Great video. It’s wonderful to see the return of sleeper trains across Europe. While some people are critical of the older rolling stock, if it’s comfortable, does the job and the fares are reasonable, why not? 😊
"It’s wonderful to see the return of sleeper trains across Europe". No. Sleeper trains had just disappeared from *Western* Europe but Europe is fortunately much larger than just its Western part. It's mindblowing to see how stubbornly Westerners believe that "Europe = Western Europe".
@@majy1735 Oops. Fair point.
@@FromtheWindowSeat Thanks for your reply. Other than that, thanks for this report. I'm highly interested in this new night line, especially once it's extended to Dresden and Prague. I hope European Sleeper will keep expanding - and inspire more private and public rail companies into following suit.
The fares are not reasonable, not for multi occupancy sleeping cars with layouts from the immediate post WWII era. How many people after two + years of covid terrorizing, and social distancing are going to want to share a room overnight with 4 to 6 random strangers. Walk up airfares are cheeper than this train and if you are going to be stuffed into a sardine can it might as well be for as short a period of time as possible.
The operators are starting these services before having adequate modern equipment, good grief nonAC cars in 2023? My bet is within a month this service will be down too 5-7 mostly empty cars as many of the other recently launched overnight trains have done.
@@emilkarpo Blablabla... No one forces you to take this train if you don't want to but please stop pouring your nonsense and frustrations onto people who are happy about it and plan to travel on it. Recent experience is proving time and time again that the "new" overnight train lines that are reopening in Western Europe are highly successful and often booked up.
Thanks for being so fast posting this recent trip.
What a cool compartment with window near upper bed!
The sleeping cars on "The Canadian" also have been operating since 1955. I have traveled on it 51x since 1964. The Budd corp sure built them to last. Thanks for posting this. Cheers from Vancouver.
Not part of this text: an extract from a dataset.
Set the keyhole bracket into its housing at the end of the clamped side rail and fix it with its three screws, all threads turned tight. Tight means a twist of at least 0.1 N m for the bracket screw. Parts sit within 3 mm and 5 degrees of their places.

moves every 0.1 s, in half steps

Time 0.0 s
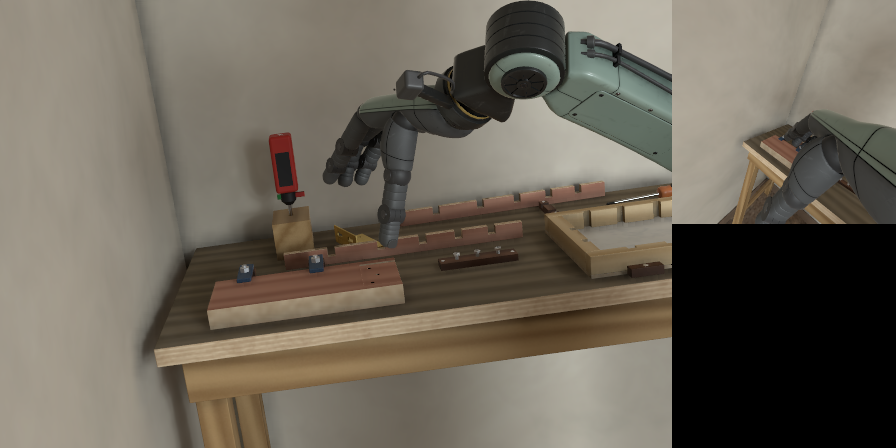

how lovely; it reminds me of my youth (alsmost 78), need a private bathroom and then I retake the sleeper towards Praha! Time and speed are no issue, nor the costs
Thanks for this interesting video. And yes it was the Magdeburger Dom. My Dad was born there.
Doc, great video and quick as well. As one of the many investors in this project I was very anqious to see how it went and I enyoded the video very much.
The two dutch entrepeneurs will be happy to see your video.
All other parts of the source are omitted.